Confieso que nunca les he conferido demasiada credibilidad a las encuestas electorales que publican los medios de comunicación y el Centro de Estudios Sociológicos. Sé que, en la mayoría de los casos, son estudios demoscópicos que se realizan de un modo riguroso, y que los datos que arrojan, aunque estén “cocinados” en muchas ocasiones, aclaran las tendencias del electorado. Pero, aún teniendo certezas de esto, nunca me he fiado del carácter predictivo de esos estudios.
Normalmente, hay alguna encuesta que se acerca a los resultados reales que se producen después. Pero, claro, entre tantas que se publican, raro sería que alguna, aunque sólo sea por azar, no se aproximase a los porcentajes de voto o al número de escaños alumbrados por las urnas.
Si, hasta ahora, los resultados de los estudios de intención de voto eran de poco fiar, desde la irrupción de Podemos en el tablero político, lo son mucho menos. Sobre todo porque, tras la aparición de este nuevo agente político, esas encuestas que antes hacían dudar de las diferencias entre el primer y segundo partido en liza, ahora crean incertidumbre hasta sobre quién sería el ganador de las próximas elecciones generales. Porque las hay que dan como vencedor al Partido Popular, las hay que apuntan a una victoria del Partido Socialista, y las hay que dan como triunfador a Podemos. O sea que, seguro que algún centro de estudios acierta, porque han producido resultados para todos los “gustos”.
A este desconcierto y falta de uniformidad, que se manifiesta hasta a la hora de medir el repunte o descenso en los apoyos de cada uno de las tres formaciones que parecen tener posibilidades de alzarse con el apoyo mayoritario de la ciudadanía, se suman factores que, sin duda, alteran el paisaje general que cada una de las encuestas pinta.
Quiero decir con esto que, con las encuestas, pasa como con otros muchos aspectos de la vieja política, que están perdiendo vigencia tal cual estaban planteadas, y que hay que reformarlas, repensarlas y ejecutarlas de un modo diferente.
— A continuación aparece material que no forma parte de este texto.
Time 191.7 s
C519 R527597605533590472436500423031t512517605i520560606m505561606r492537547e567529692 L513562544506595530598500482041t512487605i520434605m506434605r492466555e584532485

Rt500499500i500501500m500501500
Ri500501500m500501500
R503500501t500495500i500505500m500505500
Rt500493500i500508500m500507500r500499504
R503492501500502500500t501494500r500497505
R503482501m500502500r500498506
Porque -dada la situación laboral actual- no es lo mismo llamar a un domicilio y preguntar por la intención de voto en horario laboral, que hacerlo cuando todos los miembros de una familia (parados y empleados) están en casa. Si una encuesta se realiza en horario laboral, es más probable que la persona que atienda el teléfono esté desempleada, y este factor laboral -dado el momento que vivimos- puede resultar, sociológicamente, más significativo en las diferencias entre dos grupos de control que otros factores como el sexo, los estudios o la edad.
Pero no sólo puede venir de ahí la posible desviación en la predicción de futuros resultados, porque también es tradición, en este tipo de estudios, la puesta en contacto con el encuestado a través de un teléfono fijo, con lo que se ignora la opinión de una franja de votantes que sólo reconoce el teléfono fijo como ese instrumento que viene de “regalo” con el modem que permite conectarse a internet en casa. Toda esa masa de votantes primerizos (usuarios, en exclusiva, de teléfonos móviles), queda, de este modo, si no anulada, sí ciertamente mermada en términos “opinativos”. Y, al igual que con ellos, ocurre con las familias que no pueden pagarse un teléfono fijo, por ejemplo.
Y, claro, qué quieren que les diga, que la suma de todas estas objeciones (y de otras muchas, que sería muy largo de detallar) no me permite confiar en la infalibilidad de las encuestas.
Que sí, que reconozco que a todos nos gusta jugar a hacer quinielas, a elucubrar con qué pasará, a predecir un futuro que no tardará en hacerse presente. Pero, para esto, créanme, estoy seguro de que no hace falta que los diarios gasten dinero en comprar encuestas, porque leyendo los posos del café, o acudiendo a Carlos Jesús “el Micael” o al televisivo Sandro Rey, conseguiríamos, probablemente, datos con una fiabilidad más o menos parecida a la de esos resultados publicados que, unos y otros, aprovechan para tirarse los trastos a la cabeza.